An interesting scale discovered by psychologist Roger Shepard and mentioned in Douglas Hofstadter's book Gödel, Escher, Bach: An Eternal Golden Braid. In it, the volume of each pitch in a scale is weighted according to its distance from middle C (or whatever pitch it happens to be centered on). As the pitch approaches the middle tone, it gets louder; after the middle tone, it softens into inaudibility. The example in the book (fig. 148) has the scale extend from C1 to C5. Thus, a chromatic scale is played using all octaves of the note within the range, so that when you end up at the end of the scale, you're playing the same notes as the beginning of it. The scale can go up forever and still stay in the same place.
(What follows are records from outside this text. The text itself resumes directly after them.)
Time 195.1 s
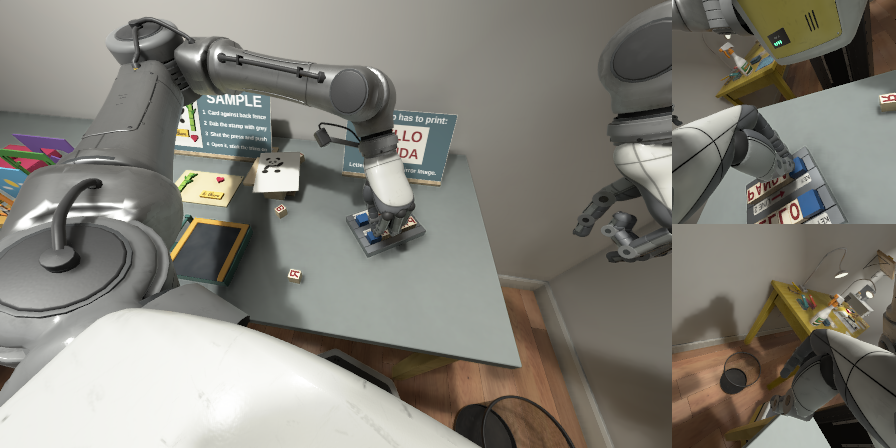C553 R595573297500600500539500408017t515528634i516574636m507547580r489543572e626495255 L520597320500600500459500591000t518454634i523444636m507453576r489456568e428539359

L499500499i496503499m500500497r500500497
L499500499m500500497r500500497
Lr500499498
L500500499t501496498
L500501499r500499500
Hofstadter, with his colleague Scott Kim, actually used this scale using a computer to play J.S. Bach's Endlessly Rising Canon, so that instead of ending up an octave above its beginning, it ended up right where it started. Weird stuff.

To hear the scale for yourself, type this into Mathematica:

Play[Sum[(1 - 1/24*Abs[12*n + Floor[4*x] - 24])*
Sin[2*Pi*110.1*2^(n+1/12*Floor[4*x])*x], {n, 0, 3}],
{x, 0, 3}]
This particular scale happens to be centered around A below middle C. To change the center, take the frequency of the center tone you want, divide it by 4, and substitute it for "110.1".

Repeat as desired. If you repeat it multiple times, you can sense the continuity between the end and the beginnning.